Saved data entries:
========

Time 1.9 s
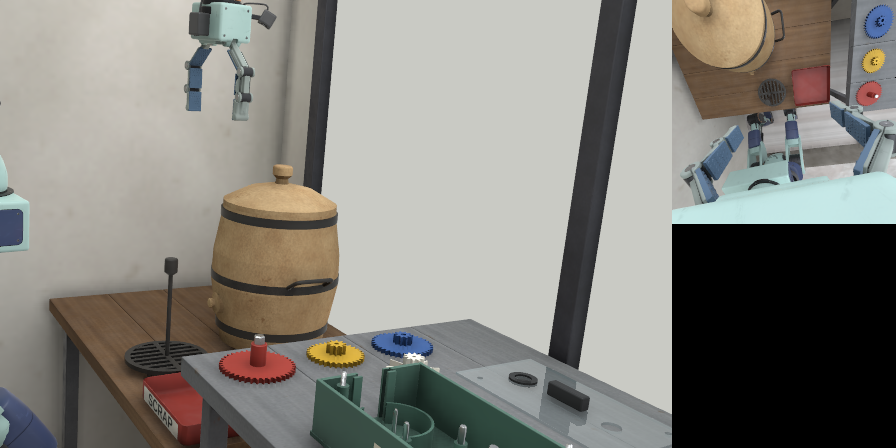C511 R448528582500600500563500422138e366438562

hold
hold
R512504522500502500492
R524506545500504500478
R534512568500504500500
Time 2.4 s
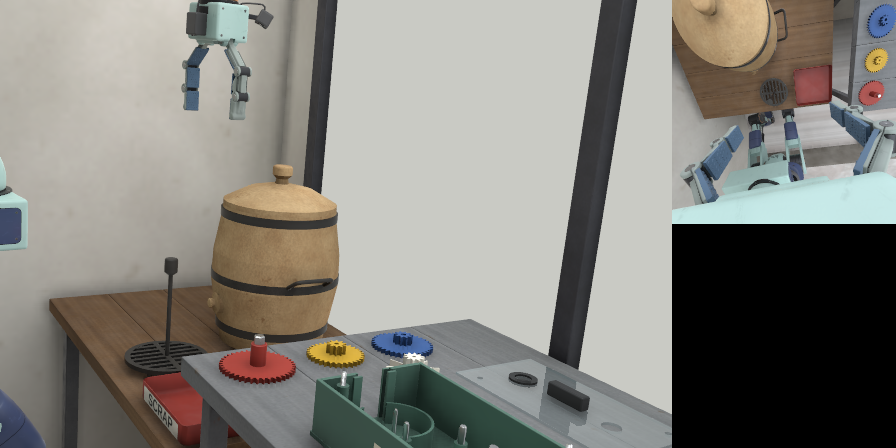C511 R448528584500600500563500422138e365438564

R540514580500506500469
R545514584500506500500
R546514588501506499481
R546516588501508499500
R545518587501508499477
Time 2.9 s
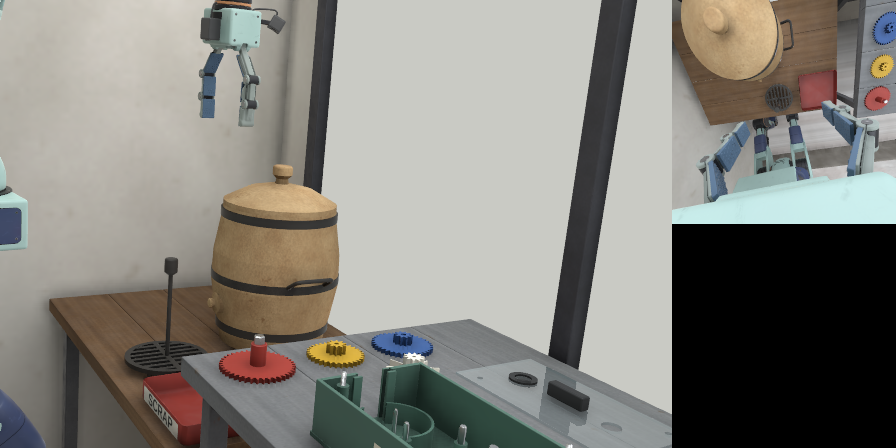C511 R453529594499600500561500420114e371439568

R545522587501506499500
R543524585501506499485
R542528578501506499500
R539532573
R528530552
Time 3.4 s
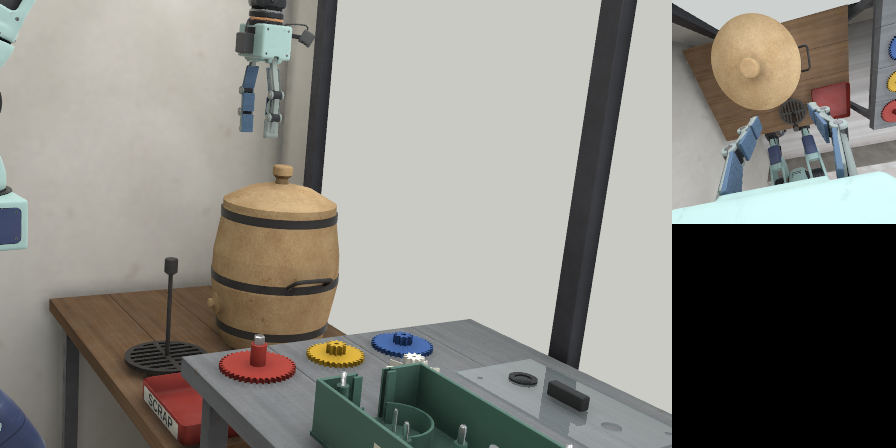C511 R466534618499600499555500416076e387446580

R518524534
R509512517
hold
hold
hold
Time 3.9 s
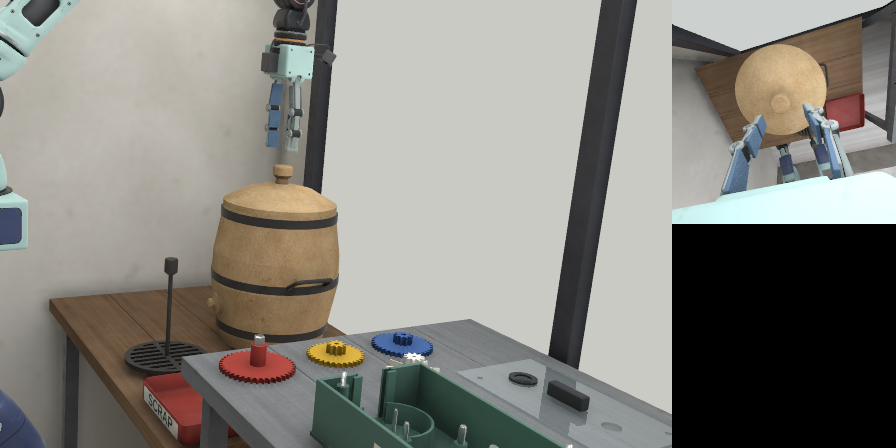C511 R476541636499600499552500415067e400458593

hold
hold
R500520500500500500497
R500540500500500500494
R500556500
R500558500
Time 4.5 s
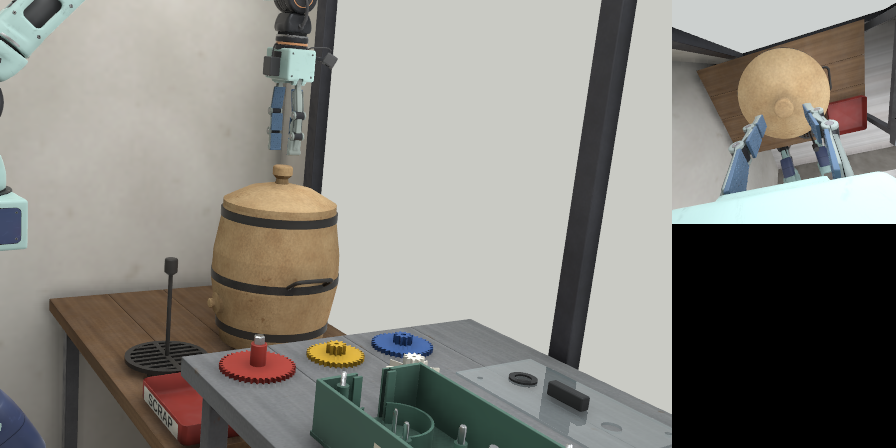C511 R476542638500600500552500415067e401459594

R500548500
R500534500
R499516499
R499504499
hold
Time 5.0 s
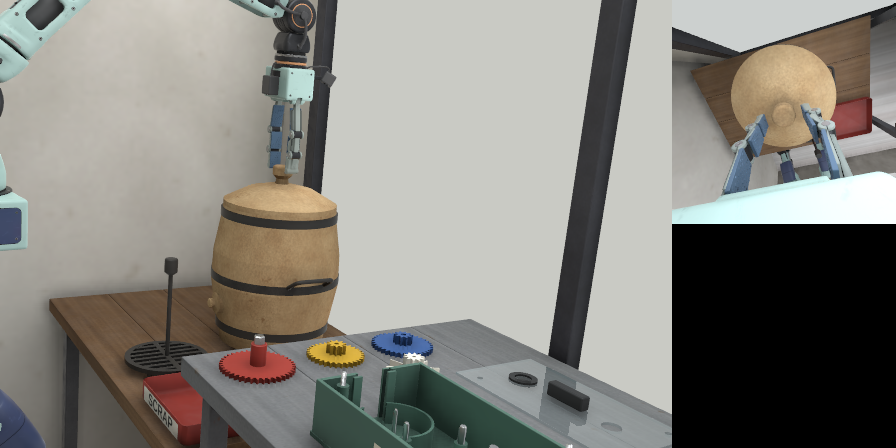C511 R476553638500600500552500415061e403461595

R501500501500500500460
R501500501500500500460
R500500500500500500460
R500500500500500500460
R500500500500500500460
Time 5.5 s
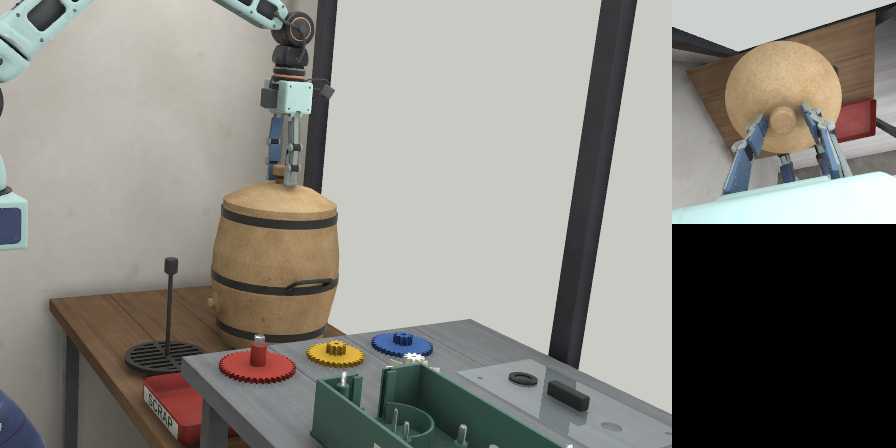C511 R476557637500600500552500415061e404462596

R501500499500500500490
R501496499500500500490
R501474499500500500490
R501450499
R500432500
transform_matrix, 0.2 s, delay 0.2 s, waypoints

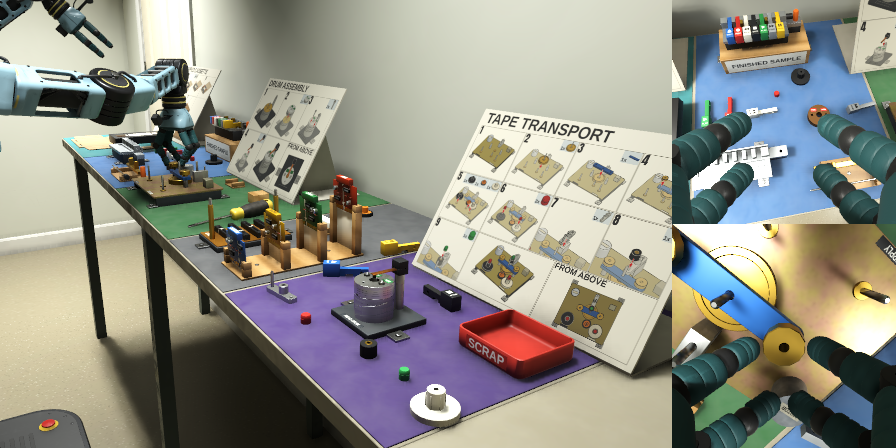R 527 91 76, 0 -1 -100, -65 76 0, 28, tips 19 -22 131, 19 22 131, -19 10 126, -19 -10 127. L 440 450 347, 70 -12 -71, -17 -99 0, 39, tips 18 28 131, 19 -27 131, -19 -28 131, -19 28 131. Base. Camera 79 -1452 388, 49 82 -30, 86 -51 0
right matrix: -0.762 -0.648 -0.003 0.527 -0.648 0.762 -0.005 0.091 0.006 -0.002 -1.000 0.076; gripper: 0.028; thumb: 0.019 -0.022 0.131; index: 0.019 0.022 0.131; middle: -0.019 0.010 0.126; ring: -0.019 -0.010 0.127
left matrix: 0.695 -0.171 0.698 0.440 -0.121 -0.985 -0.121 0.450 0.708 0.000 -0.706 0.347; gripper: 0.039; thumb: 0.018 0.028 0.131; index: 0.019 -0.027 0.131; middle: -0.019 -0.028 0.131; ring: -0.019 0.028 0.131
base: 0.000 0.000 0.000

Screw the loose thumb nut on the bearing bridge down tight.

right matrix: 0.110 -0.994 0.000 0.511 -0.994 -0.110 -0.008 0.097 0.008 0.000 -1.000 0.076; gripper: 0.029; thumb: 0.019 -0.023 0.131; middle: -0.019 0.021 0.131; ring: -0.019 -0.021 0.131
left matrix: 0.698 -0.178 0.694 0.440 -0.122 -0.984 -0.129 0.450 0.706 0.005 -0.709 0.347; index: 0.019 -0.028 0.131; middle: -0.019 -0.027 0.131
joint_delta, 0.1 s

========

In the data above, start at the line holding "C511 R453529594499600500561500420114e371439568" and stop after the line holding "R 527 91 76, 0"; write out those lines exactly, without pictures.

C511 R453529594499600500561500420114e371439568

R545522587501506499500
R543524585501506499485
R542528578501506499500
R539532573
R528530552
Time 3.4 s
C511 R466534618499600499555500416076e387446580

R518524534
R509512517
hold
hold
hold
Time 3.9 s
C511 R476541636499600499552500415067e400458593

hold
hold
R500520500500500500497
R500540500500500500494
R500556500
R500558500
Time 4.5 s
C511 R476542638500600500552500415067e401459594

R500548500
R500534500
R499516499
R499504499
hold
Time 5.0 s
C511 R476553638500600500552500415061e403461595

R501500501500500500460
R501500501500500500460
R500500500500500500460
R500500500500500500460
R500500500500500500460
Time 5.5 s
C511 R476557637500600500552500415061e404462596

R501500499500500500490
R501496499500500500490
R501474499500500500490
R501450499
R500432500
transform_matrix, 0.2 s, delay 0.2 s, waypoints

R 527 91 76, 0 -1 -100, -65 76 0, 28, tips 19 -22 131, 19 22 131, -19 10 126, -19 -10 127. L 440 450 347, 70 -12 -71, -17 -99 0, 39, tips 18 28 131, 19 -27 131, -19 -28 131, -19 28 131. Base. Camera 79 -1452 388, 49 82 -30, 86 -51 0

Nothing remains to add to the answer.